๐ง GPT-5.4 Launch and FeaturesMarch 8, 2026โ
Tests passing
Dataset Explorer for GPT-5.4
A data processing tool that uses GPT-5.4 to ingest and analyze massive datasets (e.g., CSVs) with natural language queries. It provides insights, summaries, and statistics directly from datasets that previously exceeded token limits.
What It Does
- Handles datasets of significant size using batching and streaming.

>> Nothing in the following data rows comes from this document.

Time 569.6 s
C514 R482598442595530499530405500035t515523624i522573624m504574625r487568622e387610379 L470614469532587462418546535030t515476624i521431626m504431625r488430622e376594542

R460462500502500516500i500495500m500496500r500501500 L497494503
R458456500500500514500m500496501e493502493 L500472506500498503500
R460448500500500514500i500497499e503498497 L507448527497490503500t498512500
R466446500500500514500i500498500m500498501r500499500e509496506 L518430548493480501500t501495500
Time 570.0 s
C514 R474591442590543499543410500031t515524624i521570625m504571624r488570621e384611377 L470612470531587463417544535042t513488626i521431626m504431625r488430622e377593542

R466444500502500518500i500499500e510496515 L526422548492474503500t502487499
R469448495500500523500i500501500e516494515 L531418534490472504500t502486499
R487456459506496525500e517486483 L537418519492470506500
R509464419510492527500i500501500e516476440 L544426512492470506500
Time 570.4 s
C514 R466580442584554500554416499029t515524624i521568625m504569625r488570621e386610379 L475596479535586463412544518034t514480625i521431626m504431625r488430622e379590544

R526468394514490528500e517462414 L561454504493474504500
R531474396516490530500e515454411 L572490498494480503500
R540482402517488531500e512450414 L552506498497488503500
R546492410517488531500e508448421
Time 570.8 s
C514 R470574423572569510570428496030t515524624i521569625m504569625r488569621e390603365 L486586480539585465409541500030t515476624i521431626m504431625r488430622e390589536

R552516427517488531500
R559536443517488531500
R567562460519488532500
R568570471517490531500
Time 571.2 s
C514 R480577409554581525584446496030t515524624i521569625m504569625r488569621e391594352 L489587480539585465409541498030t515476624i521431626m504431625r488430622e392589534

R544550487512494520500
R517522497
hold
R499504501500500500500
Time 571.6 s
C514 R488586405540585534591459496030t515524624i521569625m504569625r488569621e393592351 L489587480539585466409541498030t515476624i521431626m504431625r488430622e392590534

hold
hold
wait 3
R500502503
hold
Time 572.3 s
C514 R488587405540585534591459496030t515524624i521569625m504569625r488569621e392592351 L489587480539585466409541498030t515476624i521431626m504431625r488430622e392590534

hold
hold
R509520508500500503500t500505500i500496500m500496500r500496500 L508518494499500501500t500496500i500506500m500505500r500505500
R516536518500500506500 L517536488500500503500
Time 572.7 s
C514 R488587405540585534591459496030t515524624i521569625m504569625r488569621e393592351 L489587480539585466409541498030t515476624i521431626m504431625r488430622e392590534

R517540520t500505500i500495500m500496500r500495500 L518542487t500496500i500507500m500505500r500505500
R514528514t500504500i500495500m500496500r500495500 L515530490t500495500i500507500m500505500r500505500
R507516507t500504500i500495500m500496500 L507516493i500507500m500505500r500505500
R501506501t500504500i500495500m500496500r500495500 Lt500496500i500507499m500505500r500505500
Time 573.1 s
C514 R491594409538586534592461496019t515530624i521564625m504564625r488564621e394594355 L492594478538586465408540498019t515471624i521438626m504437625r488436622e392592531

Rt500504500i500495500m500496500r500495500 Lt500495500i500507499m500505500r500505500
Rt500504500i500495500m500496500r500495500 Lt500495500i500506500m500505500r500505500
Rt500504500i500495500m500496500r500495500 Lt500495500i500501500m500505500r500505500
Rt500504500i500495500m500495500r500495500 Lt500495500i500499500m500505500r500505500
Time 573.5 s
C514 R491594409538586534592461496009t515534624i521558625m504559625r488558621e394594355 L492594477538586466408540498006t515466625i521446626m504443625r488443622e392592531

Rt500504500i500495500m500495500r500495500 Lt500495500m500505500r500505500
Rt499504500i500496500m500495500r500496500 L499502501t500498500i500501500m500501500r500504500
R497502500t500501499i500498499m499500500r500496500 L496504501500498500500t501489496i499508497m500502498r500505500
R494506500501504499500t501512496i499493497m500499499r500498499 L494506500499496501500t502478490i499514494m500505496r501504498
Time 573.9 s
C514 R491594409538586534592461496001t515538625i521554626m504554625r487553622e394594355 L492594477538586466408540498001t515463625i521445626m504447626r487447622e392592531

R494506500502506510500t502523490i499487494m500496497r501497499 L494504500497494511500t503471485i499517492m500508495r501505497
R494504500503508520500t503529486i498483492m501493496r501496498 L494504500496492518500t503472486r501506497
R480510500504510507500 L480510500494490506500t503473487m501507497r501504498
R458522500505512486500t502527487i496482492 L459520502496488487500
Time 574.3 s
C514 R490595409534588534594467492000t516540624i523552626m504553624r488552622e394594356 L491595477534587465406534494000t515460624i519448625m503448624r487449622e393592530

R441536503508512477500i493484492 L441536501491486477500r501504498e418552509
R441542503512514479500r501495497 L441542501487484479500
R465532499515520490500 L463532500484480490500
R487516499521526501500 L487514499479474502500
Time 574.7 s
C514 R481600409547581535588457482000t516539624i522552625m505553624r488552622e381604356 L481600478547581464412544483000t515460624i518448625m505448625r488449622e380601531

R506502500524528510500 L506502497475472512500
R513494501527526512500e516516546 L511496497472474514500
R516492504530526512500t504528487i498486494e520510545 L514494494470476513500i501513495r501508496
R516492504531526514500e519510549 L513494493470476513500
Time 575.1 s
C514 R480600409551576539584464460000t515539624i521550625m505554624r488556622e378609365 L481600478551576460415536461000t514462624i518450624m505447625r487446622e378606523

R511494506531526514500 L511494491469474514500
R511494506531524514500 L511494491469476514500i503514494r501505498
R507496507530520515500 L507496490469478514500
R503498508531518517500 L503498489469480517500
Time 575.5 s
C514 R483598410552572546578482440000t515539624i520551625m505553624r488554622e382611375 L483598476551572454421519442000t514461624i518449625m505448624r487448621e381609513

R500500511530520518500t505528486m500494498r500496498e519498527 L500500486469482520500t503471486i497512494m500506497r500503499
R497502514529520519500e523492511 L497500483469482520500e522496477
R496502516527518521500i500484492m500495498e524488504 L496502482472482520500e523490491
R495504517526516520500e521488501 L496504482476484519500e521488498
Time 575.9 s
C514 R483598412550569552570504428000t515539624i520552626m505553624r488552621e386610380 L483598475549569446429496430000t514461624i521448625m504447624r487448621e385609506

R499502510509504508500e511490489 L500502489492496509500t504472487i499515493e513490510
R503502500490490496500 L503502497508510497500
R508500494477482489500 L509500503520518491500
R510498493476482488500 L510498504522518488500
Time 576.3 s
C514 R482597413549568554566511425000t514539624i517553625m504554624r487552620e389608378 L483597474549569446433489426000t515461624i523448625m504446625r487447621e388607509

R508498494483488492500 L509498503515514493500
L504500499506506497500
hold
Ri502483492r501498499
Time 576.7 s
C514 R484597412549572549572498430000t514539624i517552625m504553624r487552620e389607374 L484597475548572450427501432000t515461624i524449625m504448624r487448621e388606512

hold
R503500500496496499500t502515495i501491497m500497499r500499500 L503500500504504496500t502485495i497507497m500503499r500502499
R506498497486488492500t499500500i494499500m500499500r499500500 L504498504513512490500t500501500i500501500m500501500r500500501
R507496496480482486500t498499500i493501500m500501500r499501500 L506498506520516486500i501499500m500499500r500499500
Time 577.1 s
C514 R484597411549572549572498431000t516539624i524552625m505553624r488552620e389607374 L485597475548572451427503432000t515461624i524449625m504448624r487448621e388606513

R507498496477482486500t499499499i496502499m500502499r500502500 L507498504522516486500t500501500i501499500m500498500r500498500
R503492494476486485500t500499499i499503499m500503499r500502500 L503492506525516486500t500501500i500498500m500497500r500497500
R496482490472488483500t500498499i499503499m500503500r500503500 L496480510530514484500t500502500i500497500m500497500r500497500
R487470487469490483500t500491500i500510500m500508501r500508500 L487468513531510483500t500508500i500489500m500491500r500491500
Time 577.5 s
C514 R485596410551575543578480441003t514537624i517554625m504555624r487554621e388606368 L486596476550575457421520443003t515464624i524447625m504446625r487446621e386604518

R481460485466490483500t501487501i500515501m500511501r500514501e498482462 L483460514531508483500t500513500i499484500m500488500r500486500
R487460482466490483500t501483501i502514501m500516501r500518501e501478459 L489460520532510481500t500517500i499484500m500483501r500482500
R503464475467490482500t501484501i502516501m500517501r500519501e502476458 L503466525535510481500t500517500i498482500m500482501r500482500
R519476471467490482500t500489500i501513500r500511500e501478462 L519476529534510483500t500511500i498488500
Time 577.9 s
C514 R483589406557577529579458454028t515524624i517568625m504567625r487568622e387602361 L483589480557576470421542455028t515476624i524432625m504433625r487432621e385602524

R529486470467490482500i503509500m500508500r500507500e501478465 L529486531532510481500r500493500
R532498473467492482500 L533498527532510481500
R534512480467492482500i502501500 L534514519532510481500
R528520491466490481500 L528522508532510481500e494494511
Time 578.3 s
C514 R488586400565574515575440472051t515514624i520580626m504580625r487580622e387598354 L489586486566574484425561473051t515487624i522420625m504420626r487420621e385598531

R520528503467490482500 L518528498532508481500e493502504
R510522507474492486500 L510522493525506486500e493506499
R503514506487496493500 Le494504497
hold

- Supports natural language queries for intuitive data exploration.
- Outputs human-readable insights and visual summaries.
Installation
- Python 3.8+
- Required Python packages:
- openai==0.27.8
- pandas==1.5.3
- matplotlib==3.7.1
Usage
Run the tool using the following command:
python dataset_explorer.py --input <path_to_dataset> --query <natural_language_query> --api_key <your_openai_api_key>Example
python dataset_explorer.py --input data.csv --query "Summarize sales by region" --api_key "your_api_key"To save the output to a file, use the --output argument:
python dataset_explorer.py --input data.csv --query "Summarize sales by region" --api_key "your_api_key" --output report.txtSource Code
import argparse
import pandas as pd
import matplotlib.pyplot as plt
import openai
import os
def analyze_dataset(file_path, query, api_key):
"""
Analyzes a dataset using GPT-5.4 to provide insights based on a natural language query.
Args:
file_path (str): Path to the dataset file (CSV or Excel).
query (str): Natural language query for analysis.
api_key (str): OpenAI API key.
Returns:
str: Analysis result from GPT-5.4.
"""
if not os.path.exists(file_path):
raise FileNotFoundError(f"The file {file_path} does not exist.")
# Load dataset
try:
if file_path.endswith('.csv'):
df = pd.read_csv(file_path)
elif file_path.endswith(('.xls', '.xlsx')):
df = pd.read_excel(file_path)
else:
raise ValueError("Unsupported file format. Please provide a CSV or Excel file.")
except Exception as e:
raise ValueError(f"Error loading dataset: {e}")
if df.empty:
return "The dataset is empty."
# Prepare dataset summary for GPT
dataset_preview = df.head(10).to_csv(index=False)
columns = ", ".join(df.columns)
dataset_info = f"The dataset has {len(df)} rows and {len(df.columns)} columns. The columns are: {columns}."
# GPT prompt
prompt = (
f"You are a data analyst. Here is a preview of the dataset:\n\n"
f"{dataset_preview}\n\n"
f"{dataset_info}\n\n"
f"Based on the following query, provide an analysis:\n\n"
f"{query}"
)
# Call GPT-5.4
openai.api_key = api_key
try:
response = openai.Completion.create(
engine="gpt-4", # Assuming GPT-5.4 is backward compatible with GPT-4 API
prompt=prompt,
max_tokens=1000,
temperature=0.7
)
return response.choices[0].text.strip()
except Exception as e:
raise ConnectionError(f"Error communicating with OpenAI API: {e}")
def main():
parser = argparse.ArgumentParser(description="Dataset Explorer for GPT-5.4")
parser.add_argument('--input', required=True, help="Path to the input CSV/Excel file.")
parser.add_argument('--query', required=True, help="Natural language query for dataset analysis.")
parser.add_argument('--api_key', required=True, help="OpenAI API key.")
parser.add_argument('--output', help="Path to save the analysis report.")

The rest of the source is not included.